The district has had three superintendents since starting the OSSI reform process and administrators have struggled with tight budgets and extra duties, he said.

"What has hurt them in moving ahead is the district office turnover," Jantzi said.

He said Superintendent Phil Long has charged him with making sure the schools get the district guidance and support they need, as well as answers to tough questions about long-term funding and staffing.

Turnover among teachers at North Medford also slowed work. Retirements, reassignments and hiring to restore positions cut in past years brought 25 new teachers to the school this year, Principal Doug McKenzie said.

"We couldn’t have anticipated that, but we needed to get them on board," North’s OSSI coordinator Ruth Ann Schwada said.

Both North and South Medford high schools have pushed back internal deadlines for the final evaluation of proposed small schools. Instead of completing proposals by the first week of November, design teams now have an additional month to take into account feedback received at recent community events and add details to their plans, change coordinators said.

The delay means the high schools won’t select the new small schools — including one that must open on each campus by fall 2006 — until January.

Jantzi said the district typically needs eight months to launch any new program, so it will have little wiggle room to map out a course catalogue, assign teachers and preregister students for a new school.

The tight timeline has teachers worried.

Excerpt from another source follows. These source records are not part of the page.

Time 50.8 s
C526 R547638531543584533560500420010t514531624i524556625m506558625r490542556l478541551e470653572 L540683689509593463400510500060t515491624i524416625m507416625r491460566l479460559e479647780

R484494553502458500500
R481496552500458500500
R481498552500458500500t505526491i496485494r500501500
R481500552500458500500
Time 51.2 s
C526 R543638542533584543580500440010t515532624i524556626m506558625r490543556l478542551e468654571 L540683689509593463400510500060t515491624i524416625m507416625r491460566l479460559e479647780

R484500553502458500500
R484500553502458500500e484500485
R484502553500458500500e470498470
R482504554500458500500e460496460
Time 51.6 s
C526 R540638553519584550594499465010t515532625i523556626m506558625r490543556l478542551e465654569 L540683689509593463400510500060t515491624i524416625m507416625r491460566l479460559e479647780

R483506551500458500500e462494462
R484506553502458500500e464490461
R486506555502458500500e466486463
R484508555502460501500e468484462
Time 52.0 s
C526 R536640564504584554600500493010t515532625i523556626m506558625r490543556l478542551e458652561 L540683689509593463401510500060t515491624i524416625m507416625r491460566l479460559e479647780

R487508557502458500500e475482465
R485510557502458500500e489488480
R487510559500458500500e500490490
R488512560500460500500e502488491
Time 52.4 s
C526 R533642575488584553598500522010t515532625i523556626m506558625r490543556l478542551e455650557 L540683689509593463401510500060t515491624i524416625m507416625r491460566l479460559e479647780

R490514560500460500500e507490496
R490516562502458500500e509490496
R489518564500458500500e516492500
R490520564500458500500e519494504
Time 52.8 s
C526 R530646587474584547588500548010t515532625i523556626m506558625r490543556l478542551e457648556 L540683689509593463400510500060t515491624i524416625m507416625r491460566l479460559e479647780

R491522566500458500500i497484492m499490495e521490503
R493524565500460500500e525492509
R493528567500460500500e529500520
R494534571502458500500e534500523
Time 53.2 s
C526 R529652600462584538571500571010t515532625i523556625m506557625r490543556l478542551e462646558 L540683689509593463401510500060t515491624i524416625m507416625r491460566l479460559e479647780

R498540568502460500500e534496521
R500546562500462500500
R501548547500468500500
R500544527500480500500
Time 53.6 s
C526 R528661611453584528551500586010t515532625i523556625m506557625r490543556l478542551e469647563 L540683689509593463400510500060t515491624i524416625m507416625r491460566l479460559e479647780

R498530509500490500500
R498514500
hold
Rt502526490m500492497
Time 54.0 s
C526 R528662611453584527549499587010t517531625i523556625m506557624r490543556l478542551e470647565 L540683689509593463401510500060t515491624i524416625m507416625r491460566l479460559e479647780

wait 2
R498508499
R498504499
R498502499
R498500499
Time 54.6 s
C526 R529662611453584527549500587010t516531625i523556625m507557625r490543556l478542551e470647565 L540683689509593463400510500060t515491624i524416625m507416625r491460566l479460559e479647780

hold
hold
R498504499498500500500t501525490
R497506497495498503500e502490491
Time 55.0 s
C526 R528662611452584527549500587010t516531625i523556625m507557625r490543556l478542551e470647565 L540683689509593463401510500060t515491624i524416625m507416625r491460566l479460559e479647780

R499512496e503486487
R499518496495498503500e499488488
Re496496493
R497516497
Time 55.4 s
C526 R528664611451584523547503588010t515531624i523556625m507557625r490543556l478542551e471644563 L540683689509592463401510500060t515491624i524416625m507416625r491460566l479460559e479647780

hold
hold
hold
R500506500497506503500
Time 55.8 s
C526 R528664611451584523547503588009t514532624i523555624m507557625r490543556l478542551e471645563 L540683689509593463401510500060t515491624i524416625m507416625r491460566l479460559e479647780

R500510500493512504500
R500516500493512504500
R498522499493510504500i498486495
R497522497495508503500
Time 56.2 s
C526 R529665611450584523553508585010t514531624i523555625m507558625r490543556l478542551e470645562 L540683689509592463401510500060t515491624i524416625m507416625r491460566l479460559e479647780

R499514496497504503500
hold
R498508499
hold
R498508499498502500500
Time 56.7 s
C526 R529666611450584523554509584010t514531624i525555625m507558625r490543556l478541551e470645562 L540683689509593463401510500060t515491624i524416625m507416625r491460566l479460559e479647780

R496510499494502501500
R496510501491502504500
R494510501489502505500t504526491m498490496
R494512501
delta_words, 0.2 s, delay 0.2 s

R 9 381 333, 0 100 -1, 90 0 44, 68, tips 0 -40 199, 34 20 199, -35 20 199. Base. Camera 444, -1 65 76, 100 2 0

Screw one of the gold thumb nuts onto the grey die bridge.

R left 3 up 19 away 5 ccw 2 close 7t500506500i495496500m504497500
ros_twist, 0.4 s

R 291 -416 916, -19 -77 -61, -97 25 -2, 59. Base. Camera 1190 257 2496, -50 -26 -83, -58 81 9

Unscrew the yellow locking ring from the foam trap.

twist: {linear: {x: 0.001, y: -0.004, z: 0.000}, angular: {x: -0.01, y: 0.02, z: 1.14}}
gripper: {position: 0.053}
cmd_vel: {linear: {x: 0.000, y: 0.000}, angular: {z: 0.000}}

Steve Preston, a North Medford teacher designing a PathFinder School that focuses on projects guided by student interests, said his school could be ready to open next fall, but teachers need to know which proposals will go forward and how they will fit into them.

"People want answers so they can plan," he said.

Paula DeKorte, a Medford mother of four — two North graduates, a junior and an eighth-grader — attended an open house this week looking for answers about the initiative, too.

"I was pretty opposed to it at first, until I saw what they were doing," she said.

She liked the focused learning environments that build on kids’ interests and she liked that officials sought community input. She noticed lots of involved parents of honor students, but wanted to see more attention on low-achieving and special-needs students.

"I think this could really take off and soar, or it could plummet if they don’t get the proposals to the community and parents," DeKorte said. "They’ve got to kind of hurry."

The Portland-based OSSI change coach guiding Medford schools, Paula Kinney, is pleased with the pace of progress here.

"They are right on track," she said. "They are being pretty strategic. I don’t think they are moving too slowly."

While some of the six other conversion schools funded at the same time as Medford’s have announced their small schools or even opened them, Kinney said some went too fast and skipped steps that could force them to rework things later.

She said both Medford schools need to work to get a broad segment of the community involved in the process, then need to buckle down to develop curricula.

She’s advising them to open freshmen academies first for the easiest transition. It avoids concerns about how to integrate all grade levels of a small school into an existing comprehensive high school, helps young students make the shift to high school while building a new, small school culture, and gives other design teams an additional year to create their curricula.

She also noted that Medford has strong district support for the change. In districts where only one high school got a grant, there has been contention between schools and between the changing school and district officials, she said.

"I like the fact that it is a districtwide initiative," Kinney said, noting that administrators and board members have gone on study tours and kept apprised of the work.

Still, doubt, fear and unanswered questions are part of any change, she said.

"Conversion schools are darn hard work," said Kinney, who has served as principal at two new or changing schools. "Any district that accepts the challenge is brave."